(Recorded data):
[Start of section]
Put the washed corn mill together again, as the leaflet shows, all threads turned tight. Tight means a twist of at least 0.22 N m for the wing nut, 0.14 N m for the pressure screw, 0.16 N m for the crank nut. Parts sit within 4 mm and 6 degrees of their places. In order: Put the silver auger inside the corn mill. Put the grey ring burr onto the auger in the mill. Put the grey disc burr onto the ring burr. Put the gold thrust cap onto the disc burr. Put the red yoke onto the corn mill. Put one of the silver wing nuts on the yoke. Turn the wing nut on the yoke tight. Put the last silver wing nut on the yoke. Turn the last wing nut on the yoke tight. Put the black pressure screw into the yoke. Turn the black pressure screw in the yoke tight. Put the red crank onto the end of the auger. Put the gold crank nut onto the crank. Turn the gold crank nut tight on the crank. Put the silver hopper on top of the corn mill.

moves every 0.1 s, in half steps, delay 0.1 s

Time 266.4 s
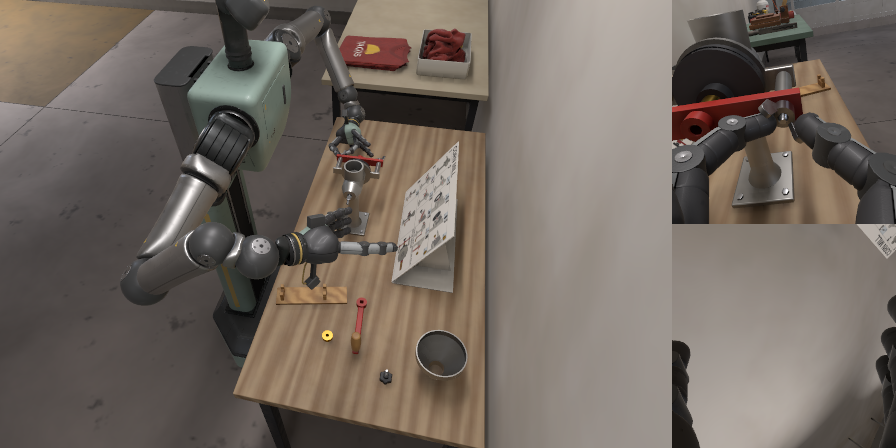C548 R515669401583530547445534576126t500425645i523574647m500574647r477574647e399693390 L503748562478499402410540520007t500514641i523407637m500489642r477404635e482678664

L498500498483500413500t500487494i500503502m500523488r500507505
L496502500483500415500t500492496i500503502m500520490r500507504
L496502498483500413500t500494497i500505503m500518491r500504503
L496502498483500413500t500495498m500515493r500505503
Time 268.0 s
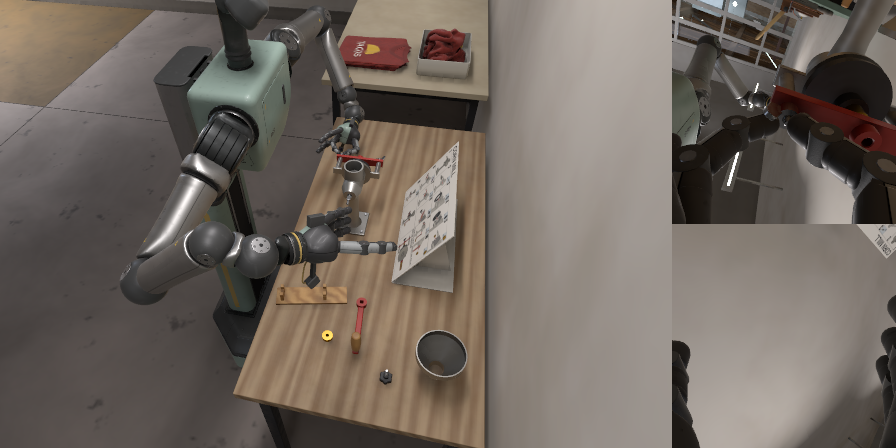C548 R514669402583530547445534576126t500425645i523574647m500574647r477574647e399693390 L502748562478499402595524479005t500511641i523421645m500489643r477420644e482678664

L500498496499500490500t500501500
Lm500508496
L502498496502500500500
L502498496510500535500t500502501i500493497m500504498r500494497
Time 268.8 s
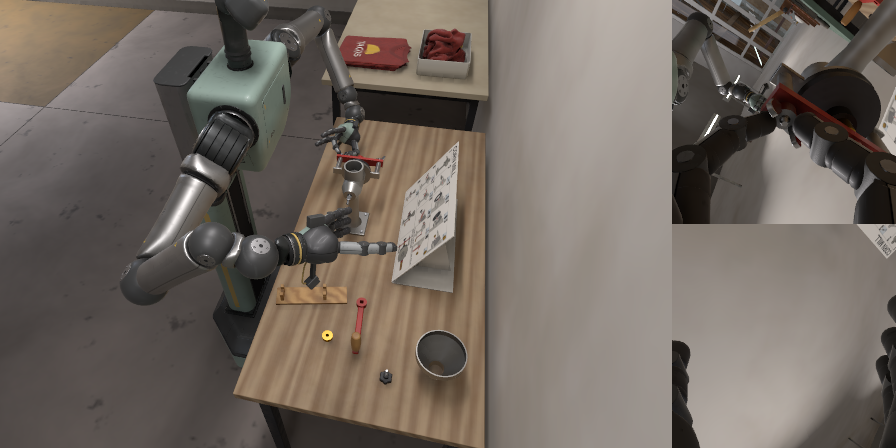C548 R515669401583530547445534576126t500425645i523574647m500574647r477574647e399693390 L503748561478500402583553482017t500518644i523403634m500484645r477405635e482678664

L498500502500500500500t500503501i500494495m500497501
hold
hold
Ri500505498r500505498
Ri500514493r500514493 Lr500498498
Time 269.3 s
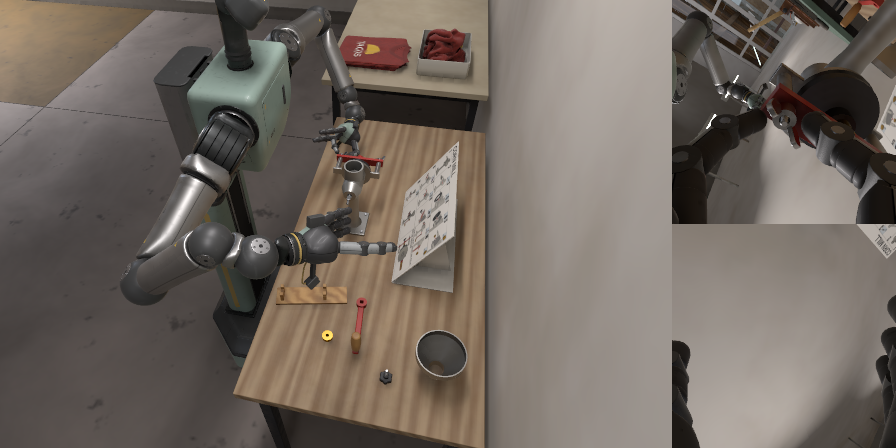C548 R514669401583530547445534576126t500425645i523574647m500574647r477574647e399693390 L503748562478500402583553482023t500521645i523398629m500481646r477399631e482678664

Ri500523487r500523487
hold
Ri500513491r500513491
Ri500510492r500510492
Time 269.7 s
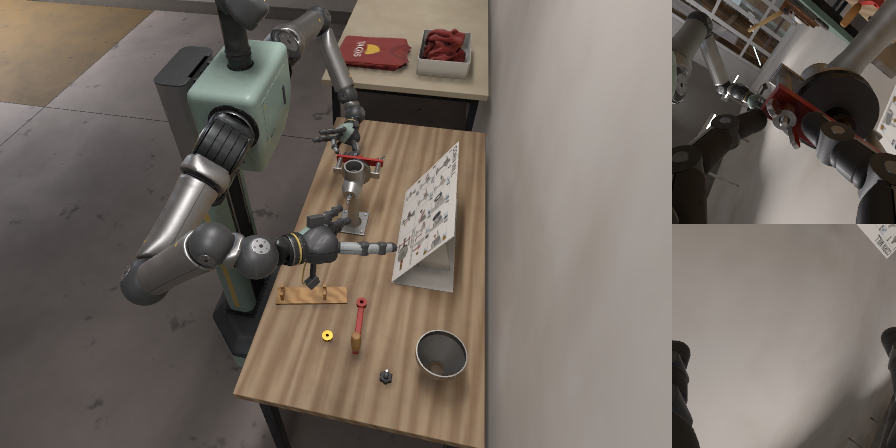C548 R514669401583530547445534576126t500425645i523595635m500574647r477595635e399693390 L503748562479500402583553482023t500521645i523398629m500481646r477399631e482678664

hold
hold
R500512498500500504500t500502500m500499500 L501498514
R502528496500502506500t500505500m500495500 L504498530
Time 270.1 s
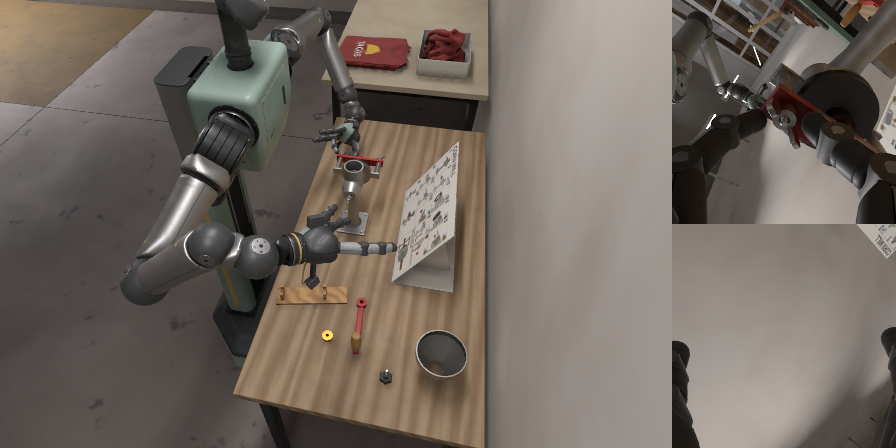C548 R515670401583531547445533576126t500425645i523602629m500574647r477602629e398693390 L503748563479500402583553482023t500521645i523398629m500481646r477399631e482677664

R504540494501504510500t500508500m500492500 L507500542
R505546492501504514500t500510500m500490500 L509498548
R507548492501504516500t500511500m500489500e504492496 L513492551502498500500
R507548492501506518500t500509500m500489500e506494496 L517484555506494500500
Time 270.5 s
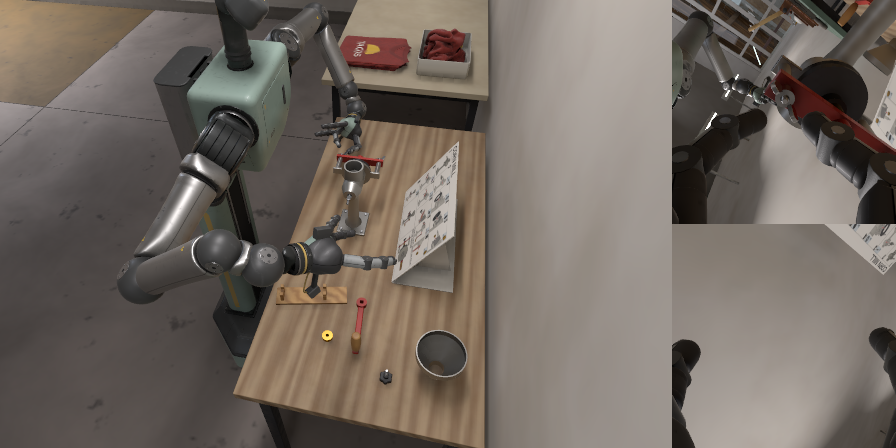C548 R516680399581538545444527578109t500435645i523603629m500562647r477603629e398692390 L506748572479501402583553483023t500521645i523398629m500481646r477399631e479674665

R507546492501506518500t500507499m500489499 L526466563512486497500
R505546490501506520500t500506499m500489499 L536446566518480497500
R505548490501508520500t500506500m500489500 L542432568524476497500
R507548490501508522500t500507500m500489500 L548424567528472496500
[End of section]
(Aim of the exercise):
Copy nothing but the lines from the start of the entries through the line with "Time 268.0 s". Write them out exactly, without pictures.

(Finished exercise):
Put the washed corn mill together again, as the leaflet shows, all threads turned tight. Tight means a twist of at least 0.22 N m for the wing nut, 0.14 N m for the pressure screw, 0.16 N m for the crank nut. Parts sit within 4 mm and 6 degrees of their places. In order: Put the silver auger inside the corn mill. Put the grey ring burr onto the auger in the mill. Put the grey disc burr onto the ring burr. Put the gold thrust cap onto the disc burr. Put the red yoke onto the corn mill. Put one of the silver wing nuts on the yoke. Turn the wing nut on the yoke tight. Put the last silver wing nut on the yoke. Turn the last wing nut on the yoke tight. Put the black pressure screw into the yoke. Turn the black pressure screw in the yoke tight. Put the red crank onto the end of the auger. Put the gold crank nut onto the crank. Turn the gold crank nut tight on the crank. Put the silver hopper on top of the corn mill.

moves every 0.1 s, in half steps, delay 0.1 s

Time 266.4 s
C548 R515669401583530547445534576126t500425645i523574647m500574647r477574647e399693390 L503748562478499402410540520007t500514641i523407637m500489642r477404635e482678664

L498500498483500413500t500487494i500503502m500523488r500507505
L496502500483500415500t500492496i500503502m500520490r500507504
L496502498483500413500t500494497i500505503m500518491r500504503
L496502498483500413500t500495498m500515493r500505503
Time 268.0 s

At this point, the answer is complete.